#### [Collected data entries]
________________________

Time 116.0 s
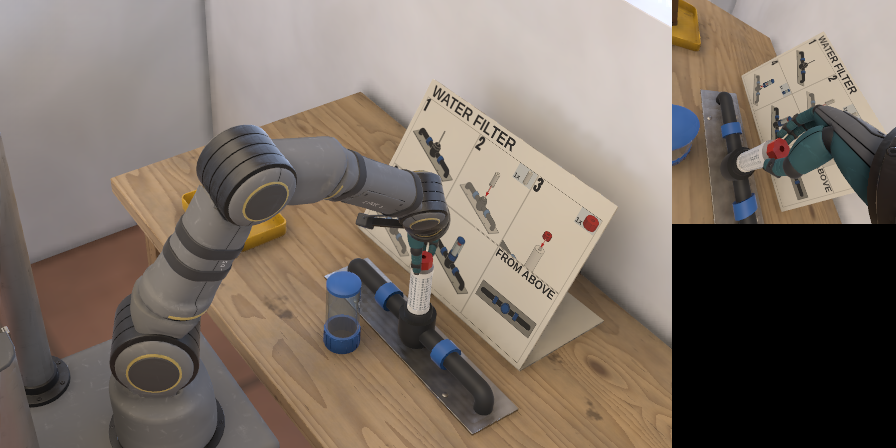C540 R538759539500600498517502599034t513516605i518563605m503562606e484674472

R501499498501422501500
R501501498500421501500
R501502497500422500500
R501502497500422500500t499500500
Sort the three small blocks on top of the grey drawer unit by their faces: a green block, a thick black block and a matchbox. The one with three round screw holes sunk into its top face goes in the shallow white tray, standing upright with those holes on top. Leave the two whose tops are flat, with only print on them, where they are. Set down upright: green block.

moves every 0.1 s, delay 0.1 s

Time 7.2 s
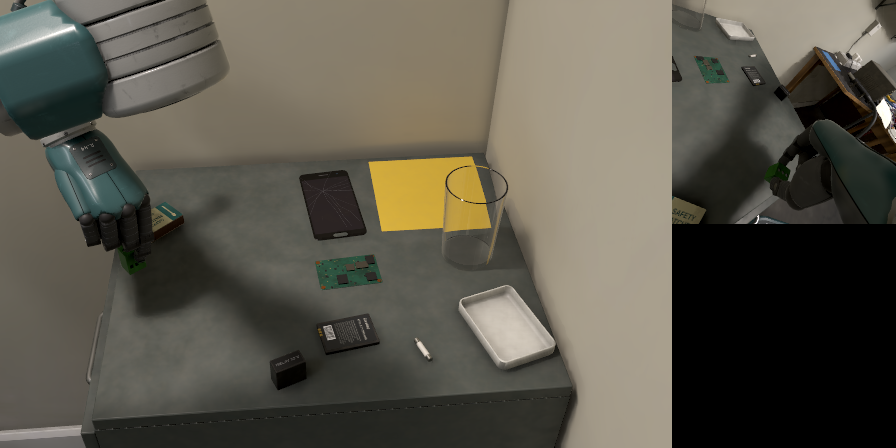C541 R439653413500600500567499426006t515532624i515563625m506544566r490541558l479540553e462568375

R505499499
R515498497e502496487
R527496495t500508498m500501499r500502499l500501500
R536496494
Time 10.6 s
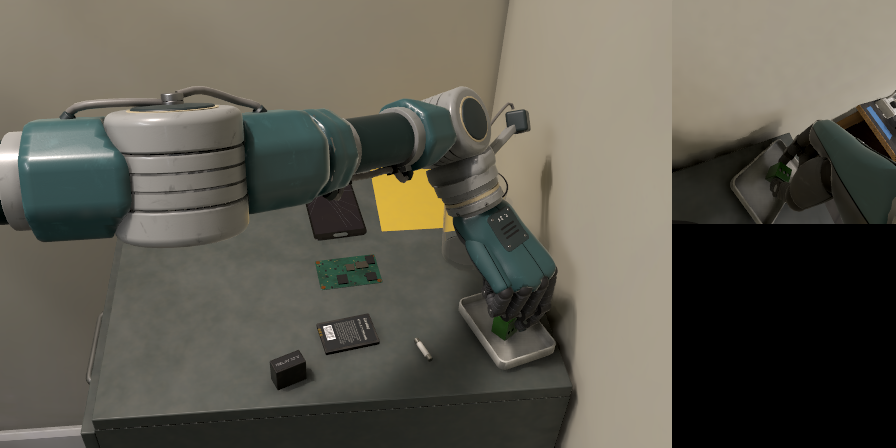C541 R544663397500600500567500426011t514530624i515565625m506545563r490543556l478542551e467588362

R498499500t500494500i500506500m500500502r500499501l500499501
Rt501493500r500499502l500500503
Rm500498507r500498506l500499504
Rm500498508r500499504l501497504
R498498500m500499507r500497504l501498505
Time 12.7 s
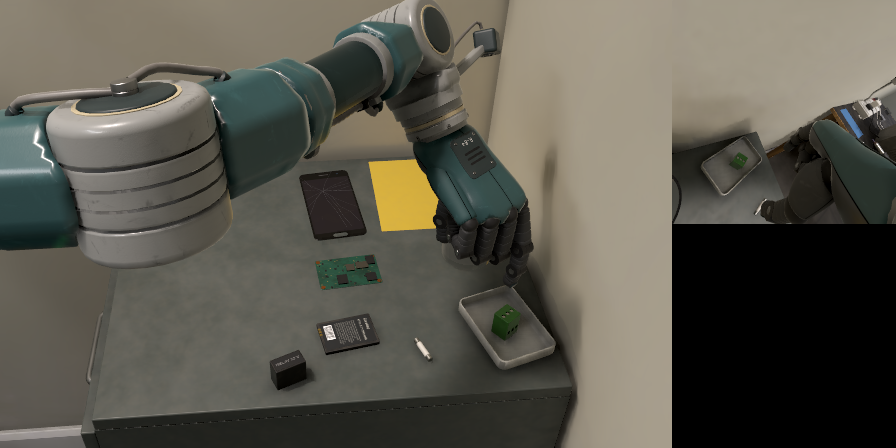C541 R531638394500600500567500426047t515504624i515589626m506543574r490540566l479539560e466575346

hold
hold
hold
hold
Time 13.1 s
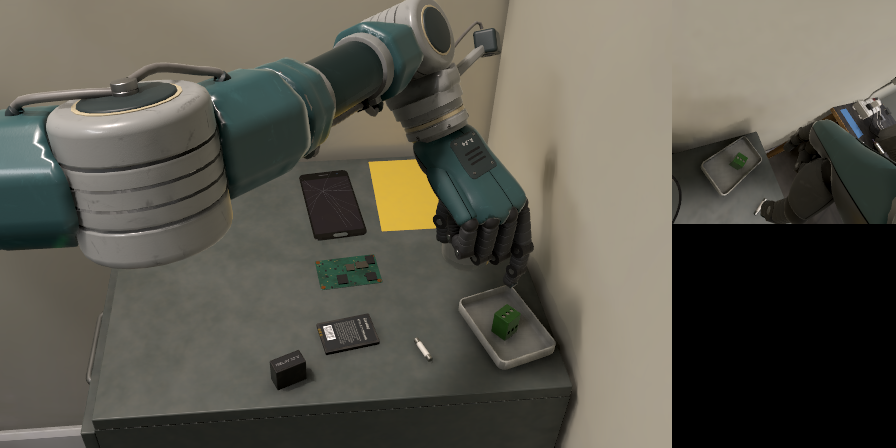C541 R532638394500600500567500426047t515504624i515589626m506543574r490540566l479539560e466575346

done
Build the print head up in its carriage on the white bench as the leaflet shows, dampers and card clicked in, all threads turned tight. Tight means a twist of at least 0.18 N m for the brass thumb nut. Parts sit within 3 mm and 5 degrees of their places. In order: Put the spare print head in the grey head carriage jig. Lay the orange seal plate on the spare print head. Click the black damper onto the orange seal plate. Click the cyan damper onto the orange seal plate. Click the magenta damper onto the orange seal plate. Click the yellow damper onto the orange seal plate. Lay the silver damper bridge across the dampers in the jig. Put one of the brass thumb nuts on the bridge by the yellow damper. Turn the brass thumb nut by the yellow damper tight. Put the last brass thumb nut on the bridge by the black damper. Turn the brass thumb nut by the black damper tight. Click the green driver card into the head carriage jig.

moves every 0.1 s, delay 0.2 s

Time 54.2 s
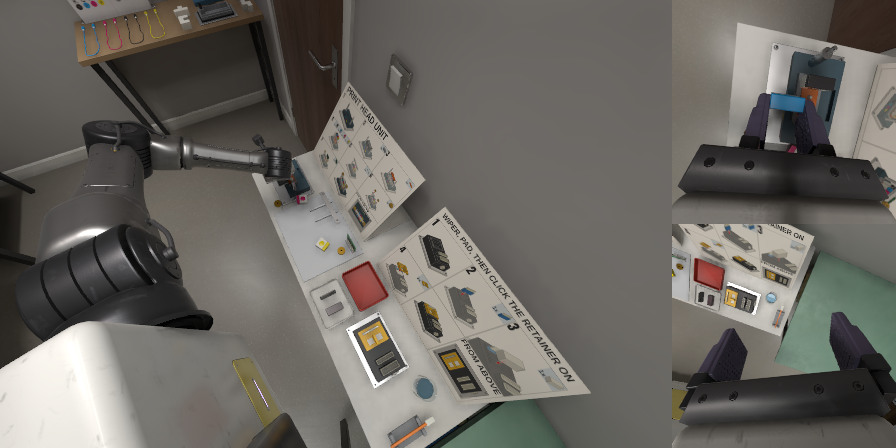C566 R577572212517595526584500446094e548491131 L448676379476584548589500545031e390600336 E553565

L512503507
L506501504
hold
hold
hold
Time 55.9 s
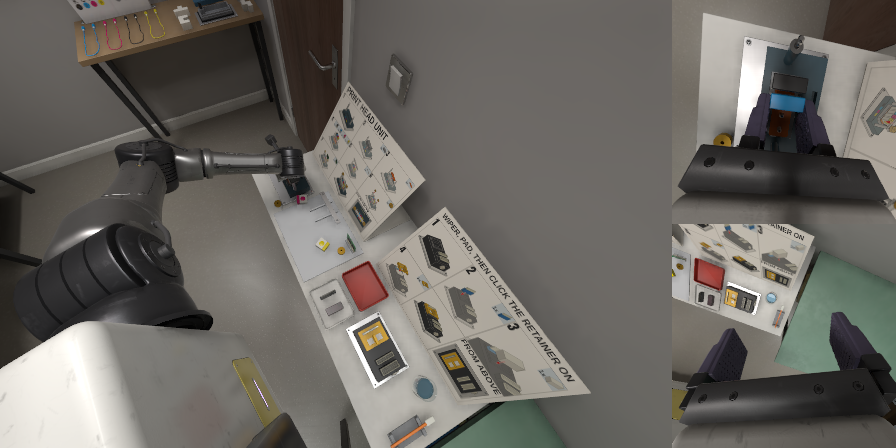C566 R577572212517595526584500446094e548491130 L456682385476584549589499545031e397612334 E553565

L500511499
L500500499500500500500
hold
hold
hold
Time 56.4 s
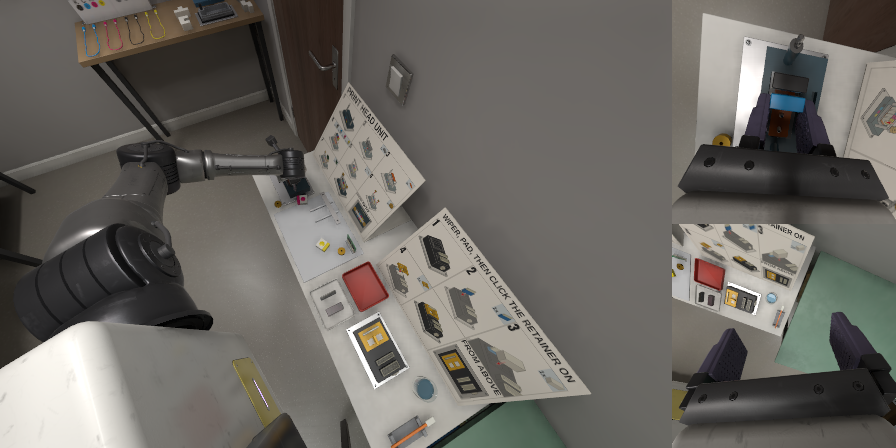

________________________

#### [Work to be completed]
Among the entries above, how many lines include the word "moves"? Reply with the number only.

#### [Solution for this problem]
2